One of the best ways to enrich your experience at Sunday Mass is to pray the Mass Readings personally and to meditate on a Gospel reflection.
A great way of doing this is using the technique of Lectio Divina, a powerful method which we explain here. The following is the Sunday Gospel reading with a reflection that is especially aimed at youth.
This week, Fr. Piccolo reflects on Matthew 20:1-16, the Gospel reading for the 25th Sunday in Ordinary Time.
We hope that it helps you in your personal prayer and that it serves as a resource that you can share with your apostolate.
Gospel of the 25th Sunday in Ordinary Time (Mt. 20:1-16)
Jesus told his disciples this parable: “The kingdom of heaven is like a landowner who went out at dawn to hire laborers for his vineyard. After agreeing with them for the usual daily wage, he sent them into his vineyard. Going out about nine o’clock, the landowner saw others standing idle in the marketplace, and he said to them, ‘You too go into my vineyard, and I will give you what is just.’ So they went off. And he went out again around noon, and around three o’clock, and did likewise. Going out about five o’clock, the landowner found others standing around, and said to them, ‘Why do you stand here idle all day?’ They answered, ‘Because no one has hired us.’ He said to them, ‘You too go into my vineyard.’
When it was evening the owner of the vineyard said to his foreman, ‘Summon the laborers and give them their pay, beginning with the last and ending with the first.’ When those who had started about five o’clock came, each received the usual daily wage. So when the first came, they thought that they would receive more, but each of them also got the usual wage. And on receiving it they grumbled against the landowner, saying, ‘These last ones worked only one hour, and you have made them equal to us, who bore the day’s burden and the heat.’
He said to one of them in reply, ‘My friend, I am not cheating you. Did you not agree with me for the usual daily wage? Take what is yours and go. What if I wish to give this last one the same as you? Or am I not free to do as I wish with my own money? Are you envious because I am generous?’ Thus, the last will be first, and the first will be last.”
The Gospel of the Lord.
“There’s nothing so unjust as dividing equal shares among unequal parties.” ~ Lorenzo Milani, Letter to a Teacher
Among the things I read as a maladjusted adolescent, I remember a book by an American Jesuit, Thomas Green, with a disquieting title: Darkness in the Marketplace. It was part of a short series about discernment. The book focused on the experience of desolation when you realize that life is passing you by and you haven’t been able to find any meaning in it. At the end of the day, darkness begins to fall over the marketplace where you had put your life up for sale and hoped that someone would recognize your worth, where you had hoped to be valued. It’s almost night. And your life feels like a waste.
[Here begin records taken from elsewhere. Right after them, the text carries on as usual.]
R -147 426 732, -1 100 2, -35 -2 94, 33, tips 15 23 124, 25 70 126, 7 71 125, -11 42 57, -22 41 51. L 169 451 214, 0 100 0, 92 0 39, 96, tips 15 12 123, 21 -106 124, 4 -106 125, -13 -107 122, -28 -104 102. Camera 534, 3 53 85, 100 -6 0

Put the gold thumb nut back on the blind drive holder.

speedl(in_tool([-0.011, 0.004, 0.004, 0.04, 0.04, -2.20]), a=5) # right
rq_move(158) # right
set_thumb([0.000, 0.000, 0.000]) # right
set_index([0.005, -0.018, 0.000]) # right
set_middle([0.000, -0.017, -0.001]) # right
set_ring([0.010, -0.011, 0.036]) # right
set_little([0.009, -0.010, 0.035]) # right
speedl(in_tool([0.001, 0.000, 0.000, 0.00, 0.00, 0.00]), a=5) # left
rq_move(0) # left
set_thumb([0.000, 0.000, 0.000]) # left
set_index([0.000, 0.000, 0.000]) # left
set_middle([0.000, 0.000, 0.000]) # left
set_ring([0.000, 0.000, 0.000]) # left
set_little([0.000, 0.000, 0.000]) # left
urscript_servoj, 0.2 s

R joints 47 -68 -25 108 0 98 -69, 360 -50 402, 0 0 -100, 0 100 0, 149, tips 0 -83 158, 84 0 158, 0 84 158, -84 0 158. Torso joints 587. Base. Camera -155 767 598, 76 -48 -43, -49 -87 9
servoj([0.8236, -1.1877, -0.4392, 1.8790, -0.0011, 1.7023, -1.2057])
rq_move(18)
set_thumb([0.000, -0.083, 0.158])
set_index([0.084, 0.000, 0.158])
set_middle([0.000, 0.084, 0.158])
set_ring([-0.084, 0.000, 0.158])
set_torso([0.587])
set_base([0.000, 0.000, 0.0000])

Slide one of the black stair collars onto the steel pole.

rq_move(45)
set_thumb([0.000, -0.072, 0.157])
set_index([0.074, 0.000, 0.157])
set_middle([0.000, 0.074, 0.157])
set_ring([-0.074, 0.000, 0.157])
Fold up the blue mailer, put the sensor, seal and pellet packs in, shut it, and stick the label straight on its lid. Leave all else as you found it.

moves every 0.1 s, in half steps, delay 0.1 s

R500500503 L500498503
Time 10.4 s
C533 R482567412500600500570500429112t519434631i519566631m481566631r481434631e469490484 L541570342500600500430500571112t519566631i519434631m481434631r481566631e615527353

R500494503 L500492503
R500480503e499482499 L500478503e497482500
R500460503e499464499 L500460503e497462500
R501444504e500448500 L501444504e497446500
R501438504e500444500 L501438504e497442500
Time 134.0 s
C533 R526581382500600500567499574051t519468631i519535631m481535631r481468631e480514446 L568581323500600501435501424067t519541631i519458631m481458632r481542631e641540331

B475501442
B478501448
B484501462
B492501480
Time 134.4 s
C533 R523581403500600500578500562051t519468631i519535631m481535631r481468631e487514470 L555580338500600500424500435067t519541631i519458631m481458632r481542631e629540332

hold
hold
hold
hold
This is the image that Jesus uses in this parable. The marketplace is the symbol of the life in which we try to sell ourselves to others. We show off our strength, our beauty, our abilities and we hope that someone will take notice. The image of the marketplace provokes great realism because the market, like life, is the same place where we could sell ourselves out or trick others into buying our fake merchandise. The marketplace, like life, sometimes becomes the place where you can get a bargain or make a great deal. But many times things don’t work out. And even when it’s our turn to buy, we may come to ask ourselves if it was really all worth it.
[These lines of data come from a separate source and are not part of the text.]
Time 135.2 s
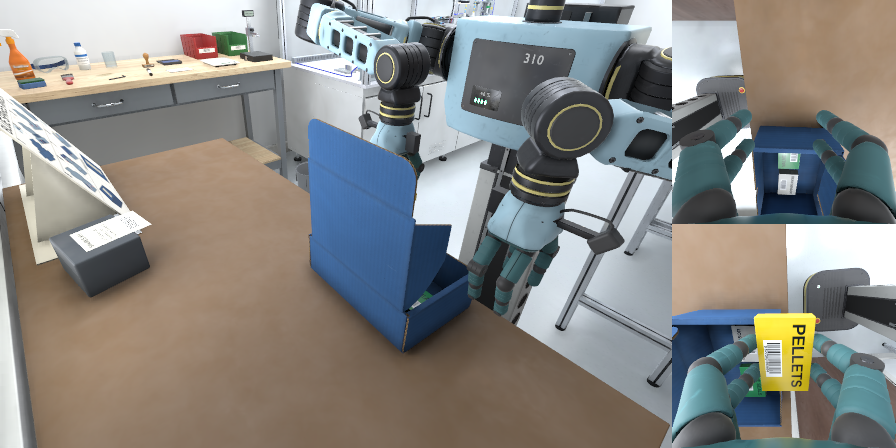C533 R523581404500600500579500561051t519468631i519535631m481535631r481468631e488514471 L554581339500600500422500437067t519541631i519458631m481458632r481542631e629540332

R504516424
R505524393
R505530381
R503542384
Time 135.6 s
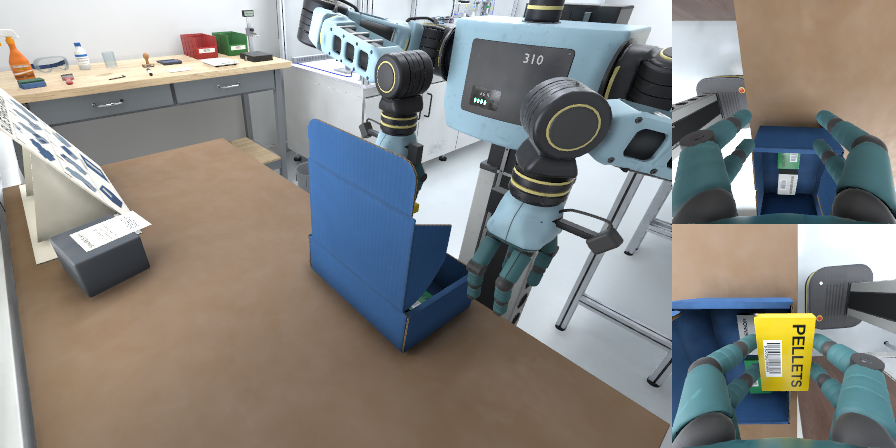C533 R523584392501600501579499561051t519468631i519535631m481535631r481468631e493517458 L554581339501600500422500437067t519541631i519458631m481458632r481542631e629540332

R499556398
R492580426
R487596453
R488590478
If this is our life, trapped in the fervent quest for some kind of meaning, Jesus shows us the face of God. There is a tireless landowner that sets out at dawn to find laborers to send out into the vineyards of life, a landowner who longs in his heart for his laborers to find a reason to live, a landowner whose only desire is to fulfill the hopes of all men and women throughout history.
He is a landowner who is always going out looking for laborers and is never satisfied. Promptly, every three hours, he looks out into the marketplace: at dawn, then at nine, then at noon, and then again at three. At this point in the day, the work is almost done. Why go out again? The workday ends at six and yet the landowner, this time, does not wait the three hours and he goes out at five. There’s only an hour left to profit from. It is never too late to find meaning in life for God. It doesn’t matter how long it is; what matters is that you find the duty that has always been waiting for you and that, by taking it up, you give meaning to your existence.
The landowner not only longs to give meaning to people’s lives… He also changes our convictions about justice. We might think that justice is measured by merit: give to each their share. Lorenzo Milani, who was ignored for a long time but whose work has more recently become more recognized for their valued, once said that there is no greater injustice than to give equal shares to unequal parties. True justice, that which Jesus teaches us, starts with the needs of each one of us: being just means giving each person what they need. A day’s wage is what each person needs to live any given day. That is why it is just to give it also to those who have only worked an hour.
In the eyes of God, no life is wasted, no life should be squandered. And even when we are oppressed by desolation and we think that everything is useless, remember always that the owner of the vineyard has already set out again in search of us.
Questions for personal reflection:
- How do you deal with the experience of desolation you face?
- Have you found the meaning of your life or are you still searching for it?